When the prayers were finished the family stood up and Tony snatched his jacket from behind the door and sped off to the Boys’ Club. Eileen went into the parlour but as soon as she began to play Joe and Stephen stood outside the parlour door and began to sing in falsetto voices: ‘“Nelly Bly, Nelly Bly, blinks her little eye.”’
Eileen burst out of the parlour just as her father shouted, ‘Cut that out now, lads. Leave Eileen in peace for her practising.’

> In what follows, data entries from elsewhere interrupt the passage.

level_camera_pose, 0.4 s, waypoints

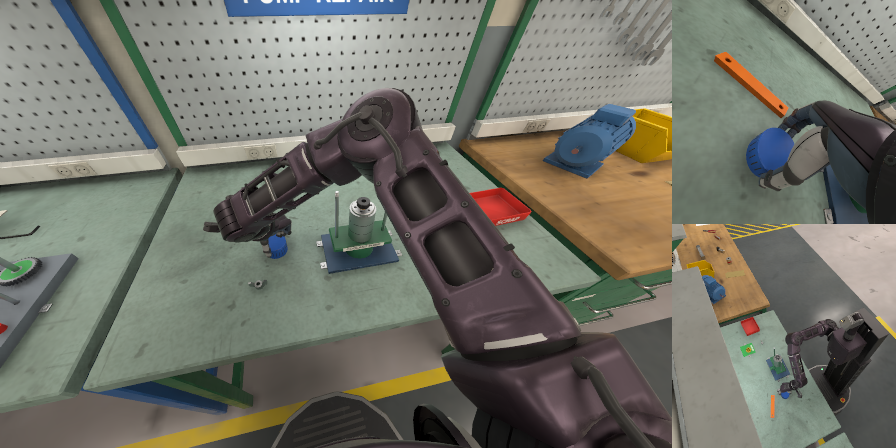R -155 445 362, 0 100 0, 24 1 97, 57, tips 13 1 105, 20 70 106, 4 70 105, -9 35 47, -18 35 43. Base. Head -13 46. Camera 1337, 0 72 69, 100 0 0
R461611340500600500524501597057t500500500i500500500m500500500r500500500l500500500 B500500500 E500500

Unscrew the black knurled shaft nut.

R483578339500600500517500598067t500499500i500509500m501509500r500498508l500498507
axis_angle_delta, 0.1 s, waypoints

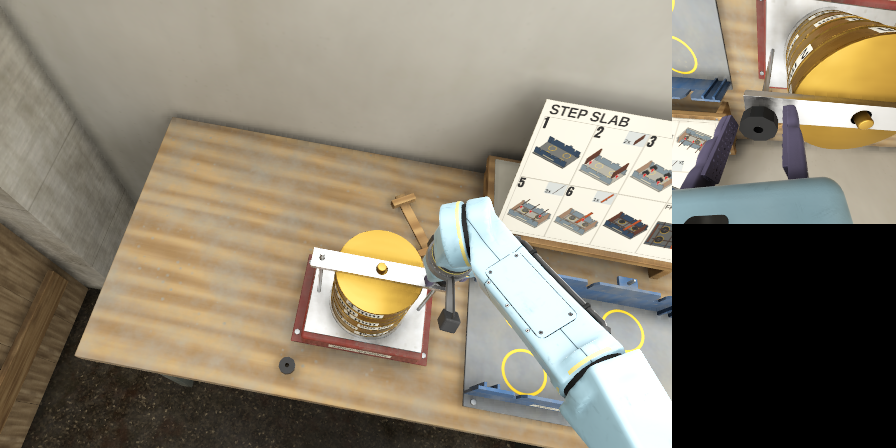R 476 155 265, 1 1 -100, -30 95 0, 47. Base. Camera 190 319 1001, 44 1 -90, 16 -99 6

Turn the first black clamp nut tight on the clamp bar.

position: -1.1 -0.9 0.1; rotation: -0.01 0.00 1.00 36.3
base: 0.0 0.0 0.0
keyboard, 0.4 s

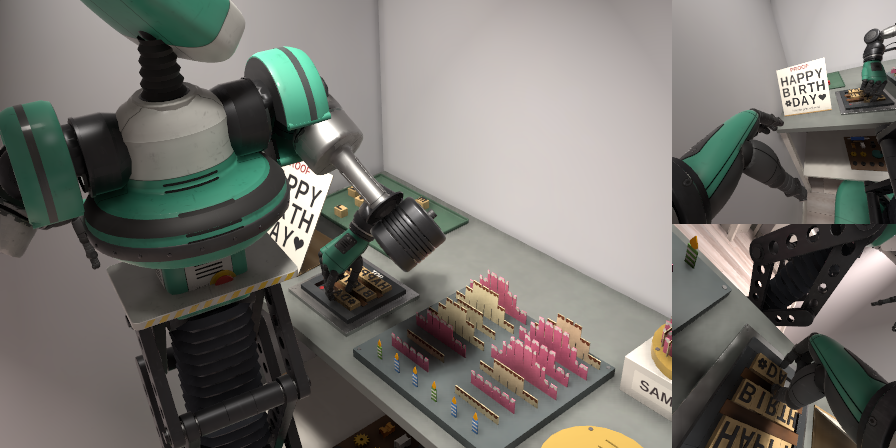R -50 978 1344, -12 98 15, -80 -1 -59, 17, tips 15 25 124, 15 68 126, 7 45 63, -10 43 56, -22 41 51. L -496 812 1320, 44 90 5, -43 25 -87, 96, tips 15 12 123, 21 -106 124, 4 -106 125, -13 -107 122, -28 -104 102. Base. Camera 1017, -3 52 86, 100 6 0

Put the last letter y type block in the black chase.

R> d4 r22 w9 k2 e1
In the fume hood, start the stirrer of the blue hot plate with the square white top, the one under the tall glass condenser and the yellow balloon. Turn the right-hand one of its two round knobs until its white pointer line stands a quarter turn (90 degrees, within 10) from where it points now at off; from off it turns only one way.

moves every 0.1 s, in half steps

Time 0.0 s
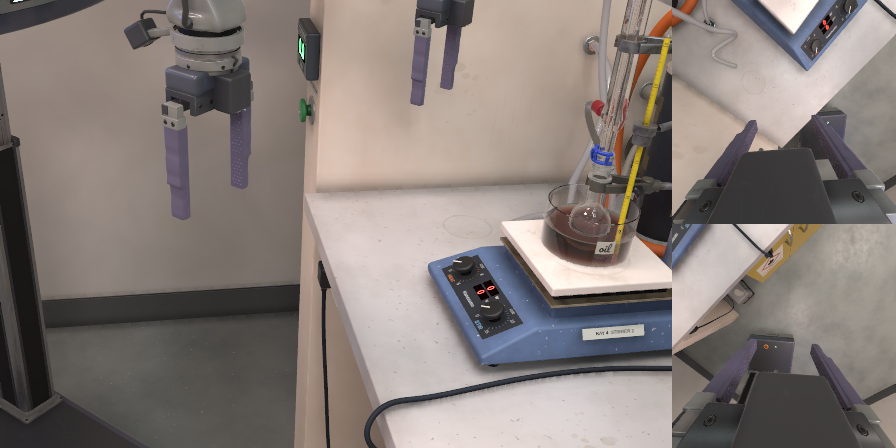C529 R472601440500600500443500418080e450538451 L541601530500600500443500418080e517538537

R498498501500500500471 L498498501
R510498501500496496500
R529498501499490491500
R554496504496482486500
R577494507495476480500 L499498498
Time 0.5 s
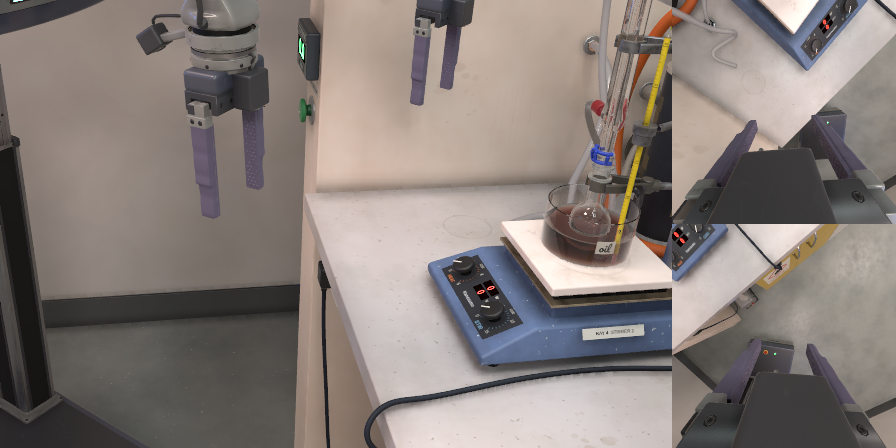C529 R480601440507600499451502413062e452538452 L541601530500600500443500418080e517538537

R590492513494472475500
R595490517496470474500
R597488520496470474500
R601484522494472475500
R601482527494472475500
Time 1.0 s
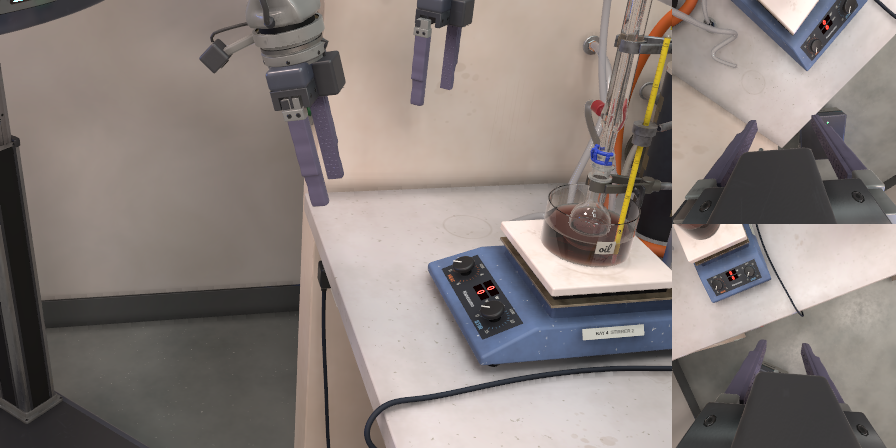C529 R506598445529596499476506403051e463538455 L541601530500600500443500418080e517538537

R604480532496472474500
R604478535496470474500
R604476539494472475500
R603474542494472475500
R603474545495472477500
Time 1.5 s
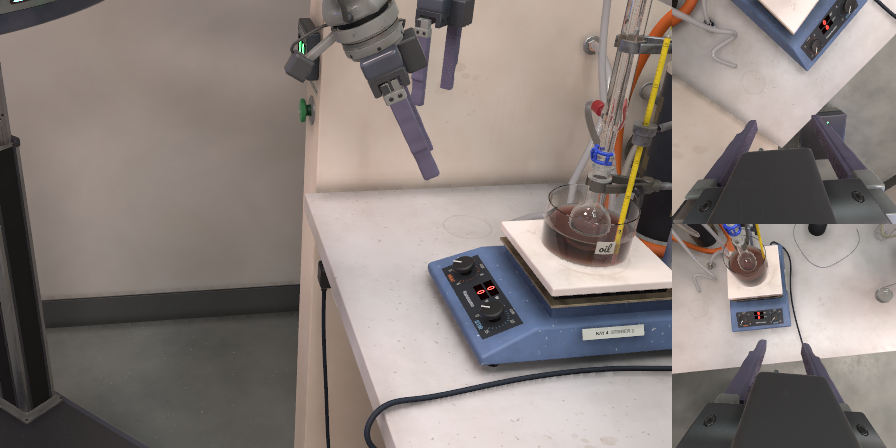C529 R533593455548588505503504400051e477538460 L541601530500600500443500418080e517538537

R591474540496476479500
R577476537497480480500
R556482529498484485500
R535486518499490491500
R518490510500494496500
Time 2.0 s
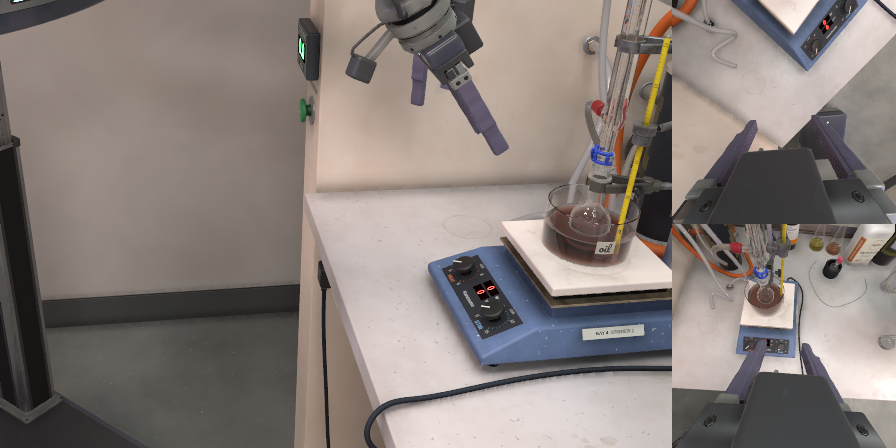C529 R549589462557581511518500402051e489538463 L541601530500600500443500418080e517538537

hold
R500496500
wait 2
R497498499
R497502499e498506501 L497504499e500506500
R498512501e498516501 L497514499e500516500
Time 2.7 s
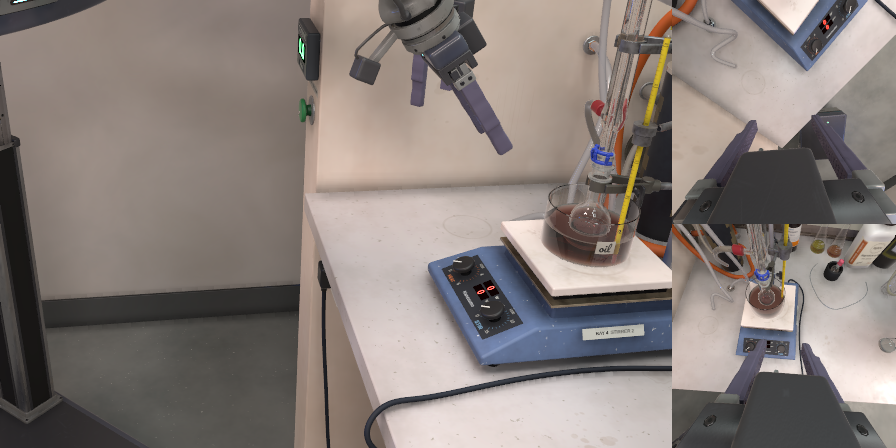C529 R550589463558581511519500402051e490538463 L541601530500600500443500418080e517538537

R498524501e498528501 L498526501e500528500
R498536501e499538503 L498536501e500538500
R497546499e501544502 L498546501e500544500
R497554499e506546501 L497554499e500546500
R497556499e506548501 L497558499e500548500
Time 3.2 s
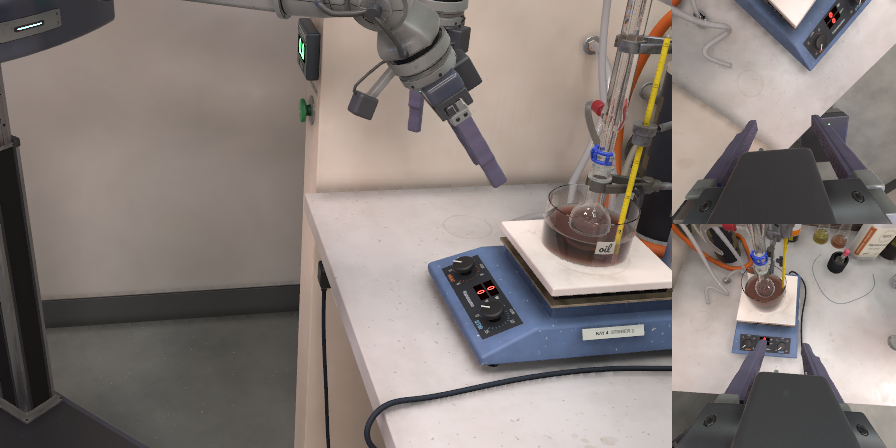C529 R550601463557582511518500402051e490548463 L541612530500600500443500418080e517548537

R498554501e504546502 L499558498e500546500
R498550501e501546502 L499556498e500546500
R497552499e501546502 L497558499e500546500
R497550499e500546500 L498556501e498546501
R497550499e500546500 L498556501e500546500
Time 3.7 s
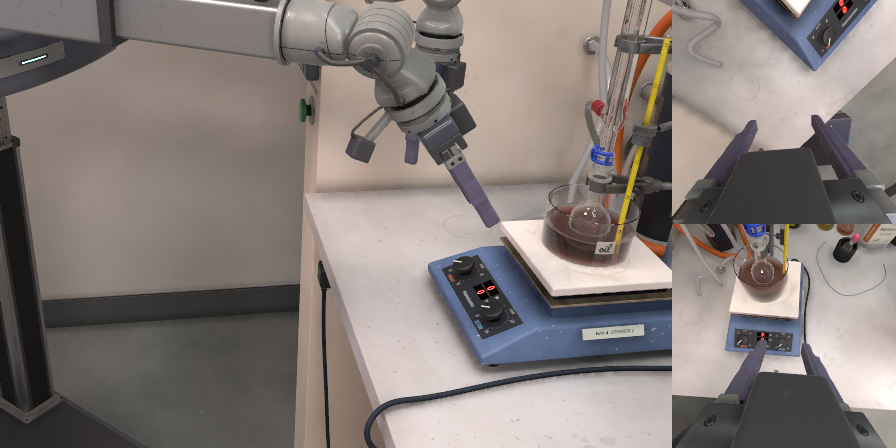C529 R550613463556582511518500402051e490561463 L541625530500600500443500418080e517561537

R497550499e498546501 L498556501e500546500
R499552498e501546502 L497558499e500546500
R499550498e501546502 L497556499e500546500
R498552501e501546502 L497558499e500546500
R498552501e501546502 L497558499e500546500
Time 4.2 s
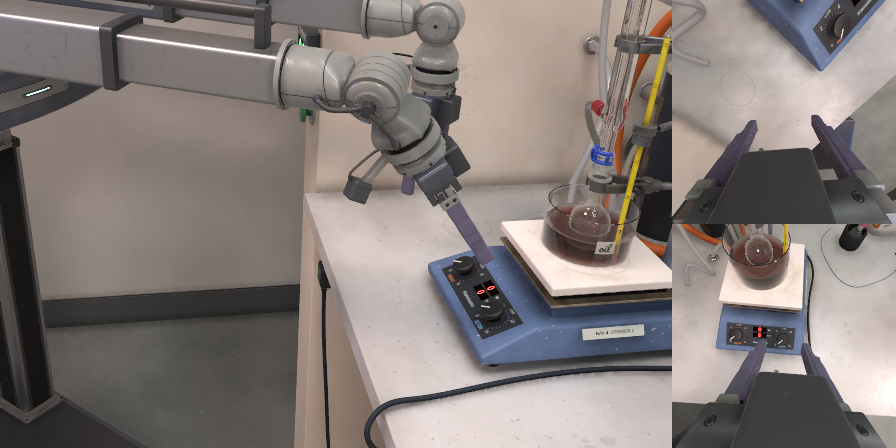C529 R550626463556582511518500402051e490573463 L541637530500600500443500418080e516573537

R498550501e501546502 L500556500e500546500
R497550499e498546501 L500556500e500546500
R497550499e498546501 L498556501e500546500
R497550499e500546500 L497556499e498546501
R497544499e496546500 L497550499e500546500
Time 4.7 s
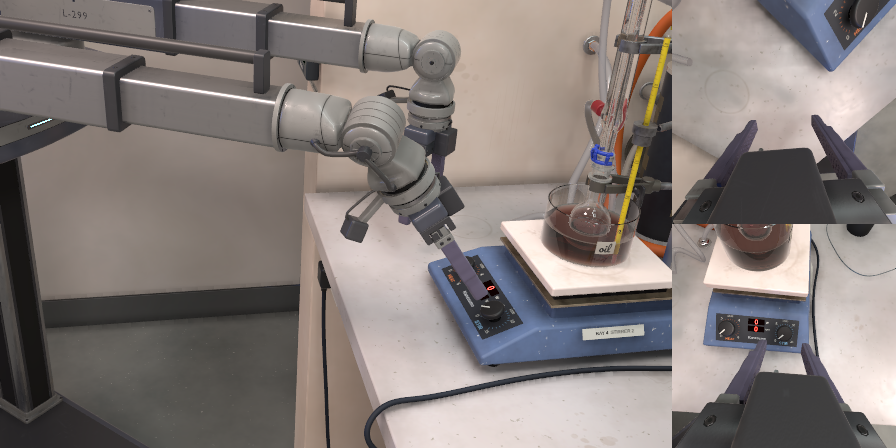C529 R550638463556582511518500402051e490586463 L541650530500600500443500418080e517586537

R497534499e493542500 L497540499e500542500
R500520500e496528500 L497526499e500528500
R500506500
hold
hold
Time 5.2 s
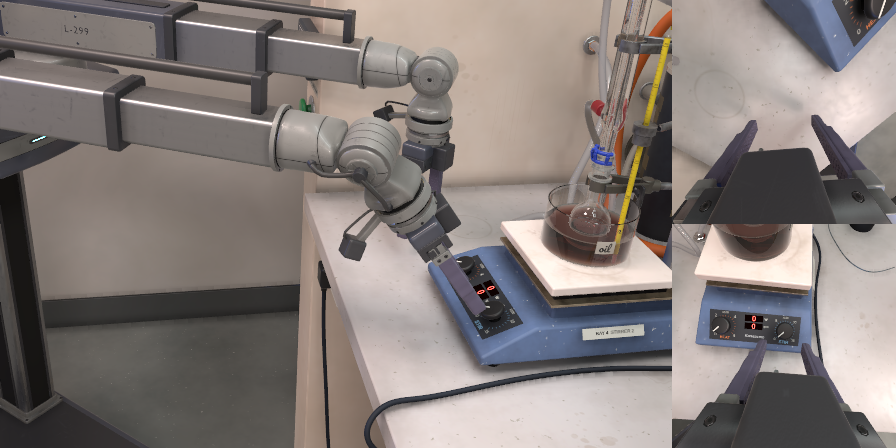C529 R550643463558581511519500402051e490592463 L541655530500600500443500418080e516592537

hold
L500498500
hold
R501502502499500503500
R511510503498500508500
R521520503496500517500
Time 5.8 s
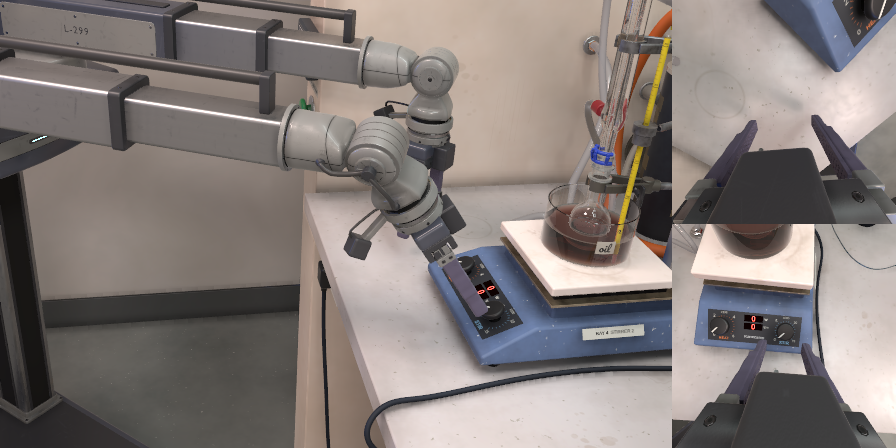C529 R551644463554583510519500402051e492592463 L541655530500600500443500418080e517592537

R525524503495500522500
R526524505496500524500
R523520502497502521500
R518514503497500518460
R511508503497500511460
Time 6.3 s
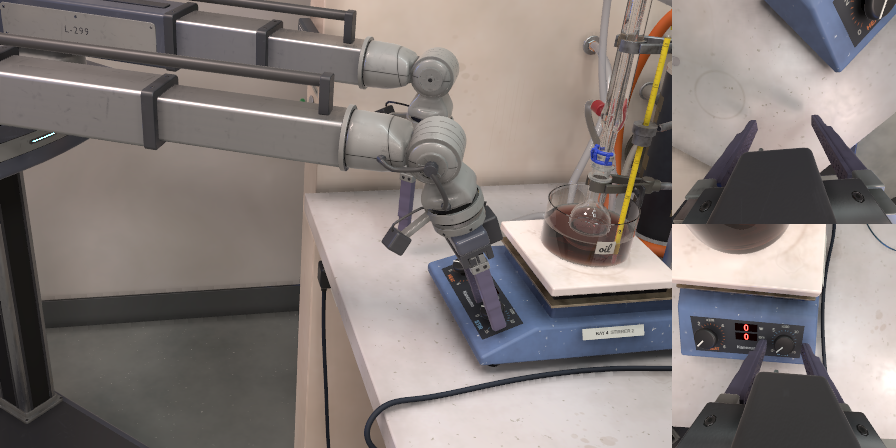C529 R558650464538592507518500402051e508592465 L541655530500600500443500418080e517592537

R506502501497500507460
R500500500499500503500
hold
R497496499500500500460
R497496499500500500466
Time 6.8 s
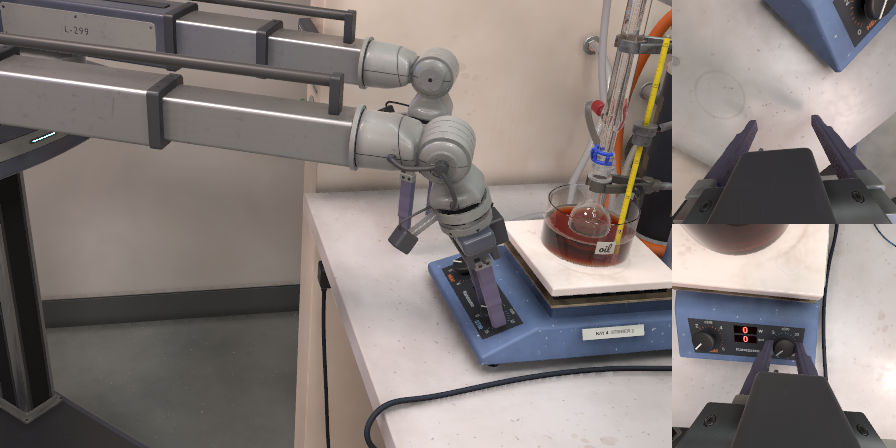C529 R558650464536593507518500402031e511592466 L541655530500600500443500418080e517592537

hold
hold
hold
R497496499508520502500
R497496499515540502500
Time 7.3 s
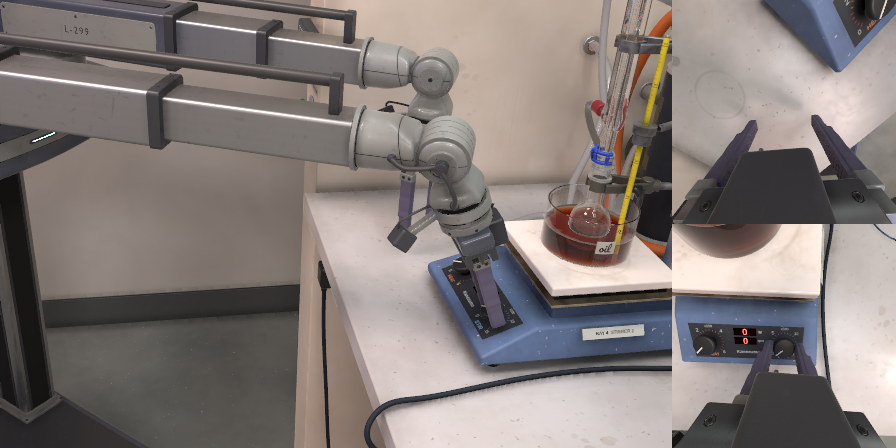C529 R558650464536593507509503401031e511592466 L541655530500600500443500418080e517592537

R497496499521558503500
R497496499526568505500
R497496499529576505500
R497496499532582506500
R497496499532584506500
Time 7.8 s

Joe and Stephen retreated into the kitchen, laughing as Eileen belaboured them with rolled-up sheet music, and Julia said soothingly, ‘Take no notice, Eileen. Go on with the music. It sounded grand.’
It was true that Eileen played well. Although she was a well-built girl, a tomboy who was always ready to join in the boys’ games of football or cricket, she had long, slim fingers and a delicate touch on the piano.
Maureen went upstairs to change her dress, taking Anne with her to put her to bed. When the little girl was tucked into the bed she shared with Eileen, she begged Maureen to tell her a story.
‘I can’t tonight, love,’ Maureen said. ‘I’ve got to get ready for the social. I’ll tell you one tomorrow night. Go to sleep now.’ She went into the bathroom and when she returned Anne was fast asleep.
Maureen changed into a pale green dress with a white embroidered collar, then she took a tiny jar of Tokalon vanishing cream from a drawer and smoothed a little on to her face before passing a powder puff lightly over it.
She went into her mother’s bedroom to look at herself in the long pier glass there, examining her face carefully to be sure that the cream and powder would not be evident to her father. Maureen was now seventeen, a tall slim girl with large brown eyes and dark hair cut with a fringe and a middle parting. She was attractive but knew that it was unlikely that she would be asked to dance by a young man at the social.